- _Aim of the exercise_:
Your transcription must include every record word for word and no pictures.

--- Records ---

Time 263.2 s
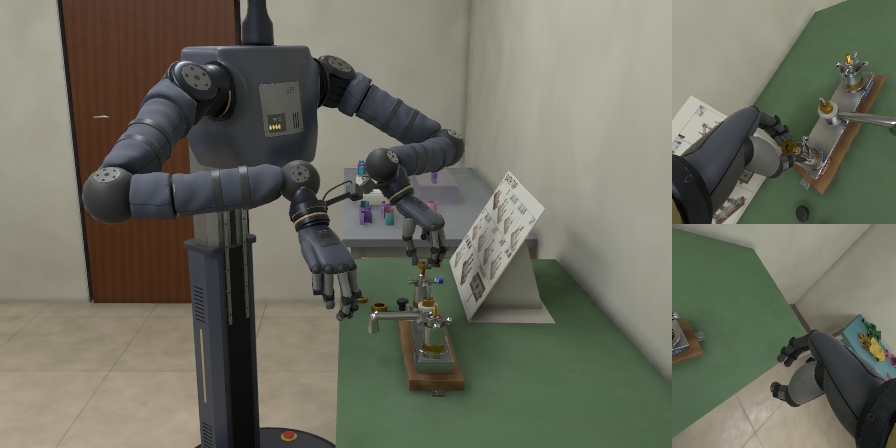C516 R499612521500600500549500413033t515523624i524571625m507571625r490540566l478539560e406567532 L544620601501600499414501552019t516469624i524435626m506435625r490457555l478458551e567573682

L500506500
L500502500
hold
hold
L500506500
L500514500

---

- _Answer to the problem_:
Time 263.2 s
C516 R499612521500600500549500413033t515523624i524571625m507571625r490540566l478539560e406567532 L544620601501600499414501552019t516469624i524435626m506435625r490457555l478458551e567573682

L500506500
L500502500
hold
hold
L500506500
L500514500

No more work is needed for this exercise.